|
This article originally provided by
The Wall Street Journal
Producers
How U.S. coal companies adapt to safety and
environmental pressures may determine their future
By MATTHEW DALTON
November 12, 2007; Page R8
U.S. coal miners sit at the crossroads of worker
safety and the environment -- two major public-policy issues that
pose threats to the industry as a whole, but offer opportunities for
individual companies that can adapt.
Increasing scrutiny of the industry's environmental
and safety performance has put a premium on companies that can mine
coal more safely while causing less environmental damage.
THE JOURNAL REPORT
• See the complete
Energy4 report.
Producers that can adapt to these new requirements
also may benefit as higher compliance costs force other mining
companies to close production, leading to less supply and higher
prices.
"The market price of coal must ultimately reflect
the cost of mining it safely," says Mark Liinamaa, coal-company
analyst at Morgan Stanley.
A string of tragic accidents at coal mines since
the beginning of 2006 has elevated the issue of mine safety,
prompting passage of the federal Miner Act in 2006 and similar
legislation by the state of West Virginia. In 2006, there were 47
coal-mine fatalities, up from 22 in 2005, according to the
Department of Labor. Coal mining was the country's fifth-most
dangerous profession in 2006, according to the government's data.

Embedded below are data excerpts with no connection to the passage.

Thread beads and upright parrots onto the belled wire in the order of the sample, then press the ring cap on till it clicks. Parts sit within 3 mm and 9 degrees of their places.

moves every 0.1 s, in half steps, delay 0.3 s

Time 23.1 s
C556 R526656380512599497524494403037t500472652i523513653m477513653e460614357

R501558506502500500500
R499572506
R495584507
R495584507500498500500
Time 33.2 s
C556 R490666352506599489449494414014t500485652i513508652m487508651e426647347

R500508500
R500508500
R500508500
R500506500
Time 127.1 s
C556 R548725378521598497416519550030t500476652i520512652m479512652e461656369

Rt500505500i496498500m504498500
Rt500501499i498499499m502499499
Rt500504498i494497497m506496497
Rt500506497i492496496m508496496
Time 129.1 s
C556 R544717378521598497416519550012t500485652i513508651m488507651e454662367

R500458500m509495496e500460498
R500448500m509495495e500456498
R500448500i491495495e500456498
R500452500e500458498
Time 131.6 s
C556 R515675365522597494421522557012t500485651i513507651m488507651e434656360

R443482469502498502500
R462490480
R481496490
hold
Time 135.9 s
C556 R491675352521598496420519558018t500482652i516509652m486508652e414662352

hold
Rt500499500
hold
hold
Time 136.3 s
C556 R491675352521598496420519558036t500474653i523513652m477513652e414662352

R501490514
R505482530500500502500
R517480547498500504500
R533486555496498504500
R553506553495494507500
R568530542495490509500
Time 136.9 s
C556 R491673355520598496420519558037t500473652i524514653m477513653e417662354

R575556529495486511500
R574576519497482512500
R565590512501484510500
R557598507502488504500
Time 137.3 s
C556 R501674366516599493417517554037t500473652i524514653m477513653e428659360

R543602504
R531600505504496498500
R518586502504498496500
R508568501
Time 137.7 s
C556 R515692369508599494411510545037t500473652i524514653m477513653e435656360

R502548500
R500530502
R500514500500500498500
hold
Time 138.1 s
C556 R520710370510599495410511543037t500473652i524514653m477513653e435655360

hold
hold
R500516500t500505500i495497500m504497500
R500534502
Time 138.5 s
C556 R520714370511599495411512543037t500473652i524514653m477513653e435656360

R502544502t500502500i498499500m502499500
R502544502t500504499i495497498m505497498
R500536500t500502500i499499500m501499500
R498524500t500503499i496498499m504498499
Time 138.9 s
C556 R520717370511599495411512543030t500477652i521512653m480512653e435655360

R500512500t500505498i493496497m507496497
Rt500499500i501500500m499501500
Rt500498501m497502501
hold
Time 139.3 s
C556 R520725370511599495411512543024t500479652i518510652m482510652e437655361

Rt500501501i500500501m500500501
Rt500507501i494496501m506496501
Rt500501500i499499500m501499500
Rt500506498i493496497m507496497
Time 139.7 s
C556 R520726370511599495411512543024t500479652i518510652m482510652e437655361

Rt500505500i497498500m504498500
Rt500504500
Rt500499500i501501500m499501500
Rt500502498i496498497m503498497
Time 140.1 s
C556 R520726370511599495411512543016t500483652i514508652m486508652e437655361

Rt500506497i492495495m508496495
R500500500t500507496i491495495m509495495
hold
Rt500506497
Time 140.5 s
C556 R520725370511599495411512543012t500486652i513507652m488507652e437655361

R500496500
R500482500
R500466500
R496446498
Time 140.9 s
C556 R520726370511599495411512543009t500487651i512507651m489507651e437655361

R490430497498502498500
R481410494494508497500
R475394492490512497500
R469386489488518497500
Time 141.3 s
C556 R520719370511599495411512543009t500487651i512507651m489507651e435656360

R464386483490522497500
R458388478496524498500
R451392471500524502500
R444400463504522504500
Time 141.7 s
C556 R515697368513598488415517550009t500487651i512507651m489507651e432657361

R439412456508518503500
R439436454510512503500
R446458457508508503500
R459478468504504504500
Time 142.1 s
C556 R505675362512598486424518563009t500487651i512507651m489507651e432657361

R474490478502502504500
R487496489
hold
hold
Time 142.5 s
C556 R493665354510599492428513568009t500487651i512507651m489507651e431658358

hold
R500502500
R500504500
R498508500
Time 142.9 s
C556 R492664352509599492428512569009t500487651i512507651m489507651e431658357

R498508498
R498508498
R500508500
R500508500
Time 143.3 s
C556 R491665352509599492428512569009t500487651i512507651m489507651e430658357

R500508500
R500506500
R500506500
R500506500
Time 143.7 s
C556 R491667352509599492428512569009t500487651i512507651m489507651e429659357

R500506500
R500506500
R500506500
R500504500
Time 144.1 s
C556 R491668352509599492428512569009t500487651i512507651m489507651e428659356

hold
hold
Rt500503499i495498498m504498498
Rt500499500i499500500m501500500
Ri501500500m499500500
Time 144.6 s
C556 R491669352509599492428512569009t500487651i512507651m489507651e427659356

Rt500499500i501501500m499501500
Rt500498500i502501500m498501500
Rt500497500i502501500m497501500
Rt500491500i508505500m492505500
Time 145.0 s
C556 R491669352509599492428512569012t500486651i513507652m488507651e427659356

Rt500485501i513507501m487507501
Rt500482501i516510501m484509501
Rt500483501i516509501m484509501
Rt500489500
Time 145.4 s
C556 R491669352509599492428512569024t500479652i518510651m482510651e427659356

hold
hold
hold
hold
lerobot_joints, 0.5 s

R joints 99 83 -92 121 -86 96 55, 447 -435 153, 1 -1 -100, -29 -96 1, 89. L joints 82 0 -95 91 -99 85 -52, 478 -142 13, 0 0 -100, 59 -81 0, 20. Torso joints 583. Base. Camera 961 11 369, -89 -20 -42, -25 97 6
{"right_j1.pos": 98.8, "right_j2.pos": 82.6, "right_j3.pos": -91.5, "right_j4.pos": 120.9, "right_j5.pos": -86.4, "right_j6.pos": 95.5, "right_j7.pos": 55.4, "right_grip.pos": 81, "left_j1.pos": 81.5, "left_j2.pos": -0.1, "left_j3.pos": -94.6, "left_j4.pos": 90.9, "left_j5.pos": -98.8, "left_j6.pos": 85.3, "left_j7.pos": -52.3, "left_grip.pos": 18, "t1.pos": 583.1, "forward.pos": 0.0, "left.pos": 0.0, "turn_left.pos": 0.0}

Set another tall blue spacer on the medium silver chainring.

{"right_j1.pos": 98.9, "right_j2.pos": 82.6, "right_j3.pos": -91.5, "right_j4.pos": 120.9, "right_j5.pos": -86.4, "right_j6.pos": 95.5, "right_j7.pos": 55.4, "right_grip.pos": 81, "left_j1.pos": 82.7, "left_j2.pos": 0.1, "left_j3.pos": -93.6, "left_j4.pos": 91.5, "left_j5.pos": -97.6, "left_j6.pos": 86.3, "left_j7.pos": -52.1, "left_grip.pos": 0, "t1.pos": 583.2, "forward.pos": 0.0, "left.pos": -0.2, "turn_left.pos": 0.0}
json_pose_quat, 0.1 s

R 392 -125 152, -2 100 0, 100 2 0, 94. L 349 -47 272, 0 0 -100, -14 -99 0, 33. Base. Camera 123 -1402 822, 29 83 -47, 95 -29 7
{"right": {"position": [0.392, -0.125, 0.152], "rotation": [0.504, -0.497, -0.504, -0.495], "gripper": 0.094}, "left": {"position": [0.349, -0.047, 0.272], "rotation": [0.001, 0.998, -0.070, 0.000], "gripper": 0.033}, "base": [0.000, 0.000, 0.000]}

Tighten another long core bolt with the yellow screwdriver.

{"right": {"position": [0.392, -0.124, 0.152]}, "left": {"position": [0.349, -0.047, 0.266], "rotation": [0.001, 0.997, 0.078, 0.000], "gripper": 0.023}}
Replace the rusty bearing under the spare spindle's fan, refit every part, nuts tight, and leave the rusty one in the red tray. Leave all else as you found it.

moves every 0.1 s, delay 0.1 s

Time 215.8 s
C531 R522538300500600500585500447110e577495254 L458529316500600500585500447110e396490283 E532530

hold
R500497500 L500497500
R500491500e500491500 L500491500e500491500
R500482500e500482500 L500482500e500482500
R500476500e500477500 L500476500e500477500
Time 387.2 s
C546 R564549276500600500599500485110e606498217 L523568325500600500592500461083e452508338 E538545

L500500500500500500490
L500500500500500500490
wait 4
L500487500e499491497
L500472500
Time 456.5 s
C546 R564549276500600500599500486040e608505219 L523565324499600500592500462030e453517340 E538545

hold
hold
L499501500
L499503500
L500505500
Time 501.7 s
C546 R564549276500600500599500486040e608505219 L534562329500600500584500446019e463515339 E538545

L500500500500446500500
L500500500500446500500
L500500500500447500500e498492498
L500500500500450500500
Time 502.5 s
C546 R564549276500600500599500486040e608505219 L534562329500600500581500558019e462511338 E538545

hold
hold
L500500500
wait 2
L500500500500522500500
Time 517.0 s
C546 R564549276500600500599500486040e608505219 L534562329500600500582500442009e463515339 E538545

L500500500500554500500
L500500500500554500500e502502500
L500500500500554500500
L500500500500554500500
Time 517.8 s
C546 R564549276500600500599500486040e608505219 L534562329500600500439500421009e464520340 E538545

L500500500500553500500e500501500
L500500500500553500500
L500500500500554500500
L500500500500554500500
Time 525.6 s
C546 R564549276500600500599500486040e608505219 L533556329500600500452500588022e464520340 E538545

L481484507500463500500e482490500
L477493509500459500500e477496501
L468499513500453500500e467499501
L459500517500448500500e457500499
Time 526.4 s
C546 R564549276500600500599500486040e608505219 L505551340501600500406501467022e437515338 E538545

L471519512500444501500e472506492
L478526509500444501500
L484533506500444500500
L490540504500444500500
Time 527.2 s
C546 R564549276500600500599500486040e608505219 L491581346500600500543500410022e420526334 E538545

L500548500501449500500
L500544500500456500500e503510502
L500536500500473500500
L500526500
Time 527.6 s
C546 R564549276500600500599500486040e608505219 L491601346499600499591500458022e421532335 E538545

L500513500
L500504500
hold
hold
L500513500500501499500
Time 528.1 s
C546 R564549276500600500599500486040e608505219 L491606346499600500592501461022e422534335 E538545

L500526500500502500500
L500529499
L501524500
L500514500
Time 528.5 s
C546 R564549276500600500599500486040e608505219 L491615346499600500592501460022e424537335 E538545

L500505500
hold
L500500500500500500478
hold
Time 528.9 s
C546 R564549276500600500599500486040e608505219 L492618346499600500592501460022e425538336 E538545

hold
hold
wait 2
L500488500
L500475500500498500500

"How we deal with the issue of mine safety may very
well determine the future of our industry," Brett Harvey, chief
executive of Consol Energy Inc., said during a speech in
August to the Utah Mining Association.
Mr. Harvey's speech came just days after six Utah
miners died during a cave-in at the Crandall Canyon Mine in
Huntington, Utah, owned by Murray Energy Corp., a privately held
company based in Cleveland. Three rescuers died in a second cave-in
at Crandall Canyon as they were searching for the trapped miners.
The U.S. Miner Act requires two rescue teams to be
located within an hour of every mine; more emergency underground air
supplies; and the use of wireless communication and tracking systems
to locate trapped miners. The act increases criminal and civil
penalties against mine owners.
The Mine Safety and Health Administration, or MSHA,
also issued emergency rules earlier this year that require
underground miners to improve strength seals, which are designed to
contain methane and dust in abandoned areas of a mine and should be
able to withstand explosions. Some 14,000 such seals exist in mines
across the country.
The MSHA has significantly increased its inspection
and enforcement efforts, mine owners say. "The biggest impact more
often not isn't the cost of a fine. It's how long the section is
disrupted while the inspector's performing his job," Ben Hatfield,
chief executive of International Coal Group Inc., in Scott
Depot, W.Va., said on an October conference call with investors and
analysts. A dozen miners were killed at International Coal's Sago
Mine near Buckhannon, W.Va., in an accident in January 2006.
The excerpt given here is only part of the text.